Financial governance on delivery work: CapEx/OpEx, labor cost, budget vs. actuals, and project profitability.
Capacity realism on Jira artifacts through planned vs. actual dashboards.
AI for delivery via named Atlassian Rovo agents – Timesheets Worklog Assistant, Timesheets Summary Analyzer, Time Insights for Jira, Structure View Builder, and Structure Formula Assistant – across time, variance, and workload (Rovo runs on paid Atlassian Cloud plans; full credit allocations on Premium and Enterprise).
Ideal customer for each tool
Choose Tempo if:
Jira is the delivery backbone and you need execution-native portfolio intelligence.
PMO, finance, or FP&A want auditable controls on delivery cost and capacity.
You need a short path from purchase to governance value.

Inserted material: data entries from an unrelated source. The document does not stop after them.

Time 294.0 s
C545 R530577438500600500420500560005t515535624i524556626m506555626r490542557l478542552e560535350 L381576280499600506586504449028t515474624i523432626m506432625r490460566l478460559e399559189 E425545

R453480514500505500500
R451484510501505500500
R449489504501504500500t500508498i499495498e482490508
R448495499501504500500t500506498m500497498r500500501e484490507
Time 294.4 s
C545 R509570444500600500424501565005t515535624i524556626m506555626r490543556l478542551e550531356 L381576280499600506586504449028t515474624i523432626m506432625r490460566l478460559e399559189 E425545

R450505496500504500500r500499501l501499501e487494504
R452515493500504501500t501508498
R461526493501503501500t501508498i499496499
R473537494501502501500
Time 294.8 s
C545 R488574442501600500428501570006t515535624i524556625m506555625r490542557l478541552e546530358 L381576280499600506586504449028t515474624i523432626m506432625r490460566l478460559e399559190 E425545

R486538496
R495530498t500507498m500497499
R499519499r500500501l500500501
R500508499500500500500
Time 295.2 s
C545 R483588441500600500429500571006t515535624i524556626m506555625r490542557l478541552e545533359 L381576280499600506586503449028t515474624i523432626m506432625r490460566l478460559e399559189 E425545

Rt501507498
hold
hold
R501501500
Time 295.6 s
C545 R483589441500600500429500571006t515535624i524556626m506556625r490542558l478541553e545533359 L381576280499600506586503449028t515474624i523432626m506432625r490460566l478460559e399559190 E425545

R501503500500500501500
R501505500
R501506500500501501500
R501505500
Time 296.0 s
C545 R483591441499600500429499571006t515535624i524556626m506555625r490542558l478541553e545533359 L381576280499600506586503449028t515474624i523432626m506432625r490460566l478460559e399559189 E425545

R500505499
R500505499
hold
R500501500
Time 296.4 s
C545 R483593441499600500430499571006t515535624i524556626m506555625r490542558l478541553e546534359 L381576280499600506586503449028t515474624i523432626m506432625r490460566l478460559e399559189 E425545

You want AI time and capacity insights through named Rovo agents like Timesheets Worklog Assistant and Structure View Builder (available on paid Atlassian Cloud plans; full credits on Premium and Enterprise).
Choose Celonis if:
Your problem is cross-functional process transformation – supply chain, AP, IT operations.
Your buyer is enterprise transformation, not delivery governance.
You have the patience and budget for "Analyze → Design → Operate" transformation cycles.
You need enterprise-scale AI on processes outside Jira.
When should you choose Tempo vs. Celonis?
Criterion | Choose Celonis | Choose Tempo |
|---|---|---|
Scope | Cross-functional enterprise processes | Delivery portfolios in Jira |
Time-to-value | Longer transformation cycles | Modular, measured in weeks |
Primary buyer | Enterprise transformation office | PMO, delivery leaders, finance/FP&A |
Recap
Celonis and Tempo answer different portfolio questions. Celonis sells process intelligence across enterprise operations. Tempo is a modular alternative for the delivery-portfolio piece – portfolio governance, financial controls, capacity, and time inside Jira.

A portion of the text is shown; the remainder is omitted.